Marcelo Cabo avalizou a contratação, como a de Diego Guerra, outro zagueiro de perfil controverso (pelo extracampo) e Lucas Mendes, lateral direito que estava no Operário-PR.

As dúvidas que se avolumam na cabeça do torcedor em relação às escolhas são inteiramente naturais e próprias desse período inicial de formatação do elenco. Os primeiros treinos, já em dezembro, com o grupo completo, devem servir para acalmar os espíritos. Ou não.

O destaque de um punhado de jovens na Série A

O Brasileiro revelou novos talentos, apresentando bons jogadores, que devem explodir nas próximas temporadas e configurar moeda de troca para os clubes de origem. No gol, Bento (Atlético-PR) brilhou a partir da negociação de Santos com o Flamengo. Foi um dos destaques da equipe vice-campeã da Libertadores e 6ª colocada no Brasileiro. Tem 23 anos, o que faz de seu desempenho ainda mais relevante.

Na lateral direita, Khellven, também do Furacão, tem 21 anos e maturidade de veterano. É a prova viva de que o trabalho de prospecção de talentos do Atlético está funcionando bem. Estreou entre os profissionais aos 18 anos.

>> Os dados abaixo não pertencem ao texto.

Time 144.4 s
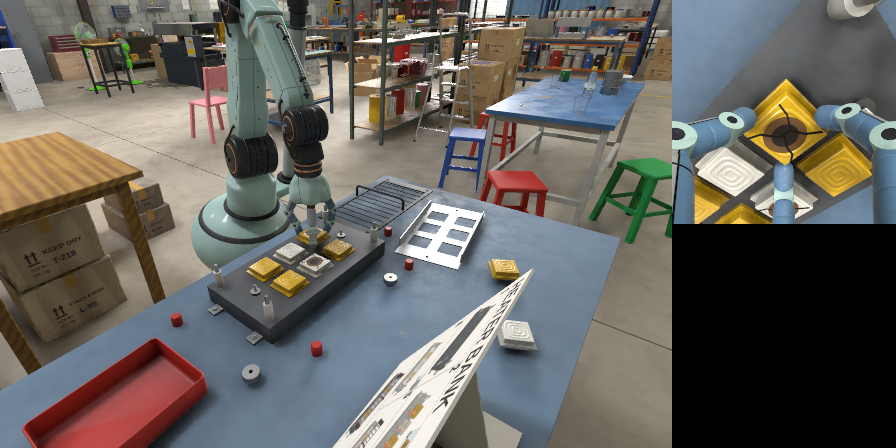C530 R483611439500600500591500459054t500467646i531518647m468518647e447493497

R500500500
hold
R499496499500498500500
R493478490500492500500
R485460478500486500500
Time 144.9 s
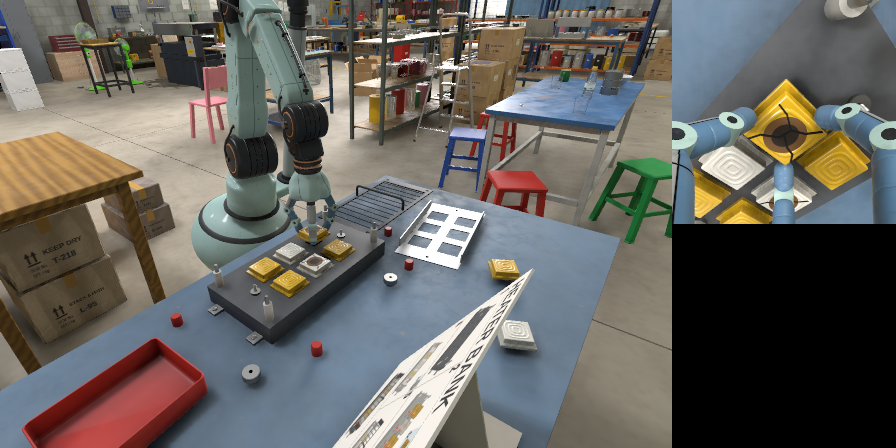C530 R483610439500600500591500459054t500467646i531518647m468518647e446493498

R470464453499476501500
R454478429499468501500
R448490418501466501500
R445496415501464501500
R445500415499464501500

O Inter apresentou como uma das revelações da Série A o longilíneo Vitão, que se mostrou um dos melhores zagueiros do campeonato. Aos 22 anos, fechou a campanha com a melhor nota no site “Sofascore”.

Outro nome surpreendente integra a lista. É Joaquim, do Cuiabá, que aos 23 anos foi um dos principais nomes da equipe do Centro-Oeste, ajudando a manter seu time na Série A apenas na última rodada.

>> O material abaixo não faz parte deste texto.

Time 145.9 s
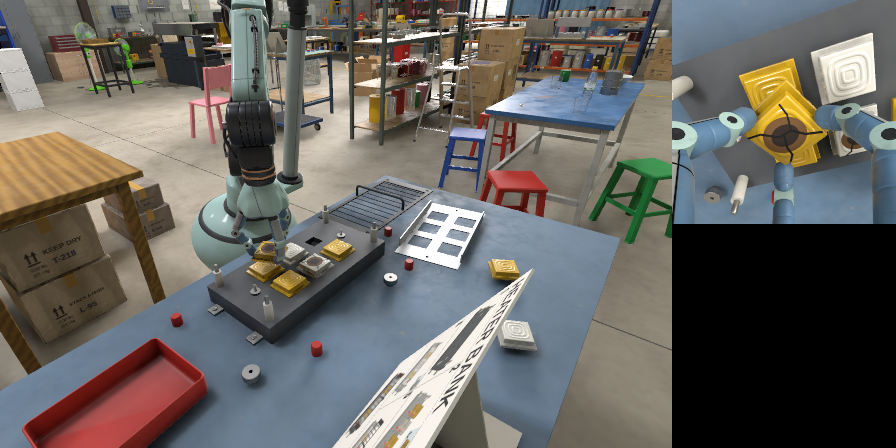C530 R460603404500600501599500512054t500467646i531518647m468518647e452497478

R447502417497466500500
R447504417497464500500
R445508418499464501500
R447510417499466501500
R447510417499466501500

A máquina de talentos do Palmeiras gerou Vanderlan, 20 anos. Teve participação importante no elenco campeão brasileiro. Na escassez de bons laterais, mostrou potencial para brigar futuramente por uma vaga na Seleção.

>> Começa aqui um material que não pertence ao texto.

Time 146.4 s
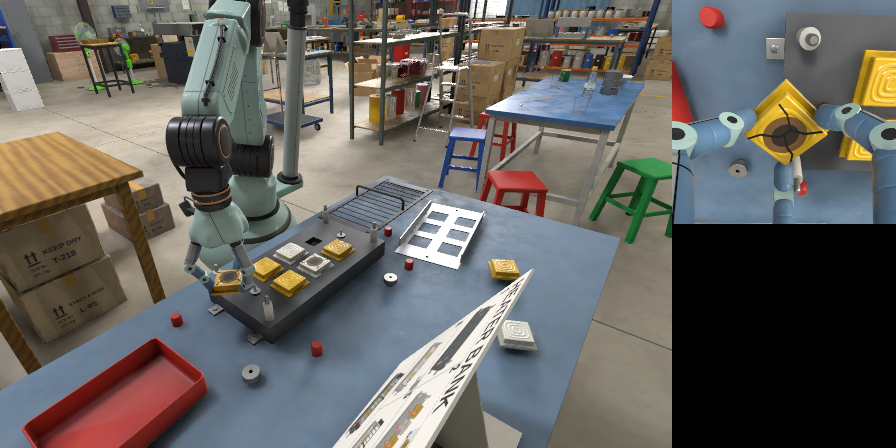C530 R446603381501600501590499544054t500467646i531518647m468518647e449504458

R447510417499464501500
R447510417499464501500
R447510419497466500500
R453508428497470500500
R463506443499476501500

André vem da base de Xerém. Volante, 21 anos, ele trata a bola como poucos e foi peça-chave para o estilo de jogo praticado pelo Flu. Destacou-se tanto que ganhou presença na lista de 55 jogadores de Tite para a Copa.

Único gringo da seleção de jovens, Fausto Vera foi uma contratação certeira do Corinthians, que buscou o volante de 22 anos no Argentinos Juniors. Firmou-se na meiúca do time paulista em meio a medalhões.

Maurício é mais um nome que brilhou no Internacional. Surgiu ainda novo, em 2019, com a camisa do Cruzeiro. No ano seguinte, foi para o Colorado. Meia de criação, artigo de luxo no mercado, deve se valorizar nos próximos anos.

Luiz Henrique foi outra revelação do Fluminense. Aos 21 anos, foi peça importante no começo da campanha tricolor no Brasileiro. Deixou as Laranjeiras em junho, rumo ao Bétis (Espanha).

Igor Paixão, arisco e driblador, despontou como revelação do Coritiba e passou a ser especulado em grandes times do Brasil e da Europa. Quando teve a chance de jogar sua primeira Série A, não chegou a terminá-la, sendo negociado com o Feyenoord, da Holanda.

Marcos Leonardo é menino da Vila, mantendo a tradição do Peixe. A campanha foi apagada, terminando em 12º, mas o brilho do atacante de 19 anos foi intenso. Marcou 13 gols, 5º maior goleador do Brasileirão.